На подступах к гавани мы спешиваемся, и Еспер некоторое время ведет велосипед за руль, а потом прячет его в узкий зазор между домами на Фискерклунген.
– Утром заберешь, – говорит он тихо.
Я засовываю фотографию под мышку, а одежду оставляю под сиденьем, и мы спускаемся мимо окраинных домов к северному причалу с темными иглами фонарей; все окна чернеют маскировочными гардинами, нигде ни полоски света, хотя мы еще, можно сказать, в городе. Вот уже три года с десяти до утра – комендантский час, я впервые нарушаю его, и у меня возникает странное чувство: будто все мне по плечу, но это "все" вряд ли стоит выеденного яйца.
От Фискерклунген мы идем вдоль моря до маленькой бухточки, в которую упирается гряда плотно составленных валунов, образующих наружную сторону северного волнореза, за которыми по всей его длине тянутся воздухозаборники, а уж за ними со стороны порта идет нормальная дорога к маяку. Но он не зажжен, темно, и трудно балансировать на черных валунах, поэтому я то и дело наклоняюсь вперед и взмахиваю руками, всякий раз боясь грохнуться на мокрых камнях и разбить фотографию или сломать ногу. Мы вынуждены пробираться по валунам, потому что на другой стороне мола торчит постовой в будке. Мимо него нам не проскочить, утверждает Еспер. Он двигается прямо передо мной и все время свистящим шепотом поучает, как идти. Я не на его волне, к тому же в голове гудит, и я не могу унять этот гул, поэтому мне приходится ужасно напрягаться, чтобы услышать Еспера.

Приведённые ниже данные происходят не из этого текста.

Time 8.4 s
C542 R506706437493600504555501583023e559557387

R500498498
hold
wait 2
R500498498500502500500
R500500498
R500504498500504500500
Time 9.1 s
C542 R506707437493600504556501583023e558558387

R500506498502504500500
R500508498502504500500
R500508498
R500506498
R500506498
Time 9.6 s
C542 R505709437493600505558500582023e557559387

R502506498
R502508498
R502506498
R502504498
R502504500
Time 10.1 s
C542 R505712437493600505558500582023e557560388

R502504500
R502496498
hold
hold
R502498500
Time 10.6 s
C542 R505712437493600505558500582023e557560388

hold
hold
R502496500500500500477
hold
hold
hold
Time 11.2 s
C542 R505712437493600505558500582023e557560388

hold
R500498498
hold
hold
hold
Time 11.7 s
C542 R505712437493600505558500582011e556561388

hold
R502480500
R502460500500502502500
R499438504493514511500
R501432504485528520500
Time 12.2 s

– Еще метров двадцать, – шепчет он. Я киваю, но он этого не видит; чуть погодя он карабкается наверх под сенью воздухозаборника, встает на гребне и смотрит вниз.
– Давай сюда! – машет он мне рукой. Я лезу к нему на кручу. И тоже вижу темный и тихий порт. На той стороне гавани – массивное и тяжелое здание гребного клуба, в котором Еспер на паях с приятелями держит байдарку, а прямо под нами – плавучая пристань. К дальней короткой ее стороне пришвартована едва видимая отсюда небольшая моторка. Около нее движутся несколько теней; одна фигура сгибается и передает вниз в темноту нечто, похожее на чемодан, но кто его принимает, мне не видно.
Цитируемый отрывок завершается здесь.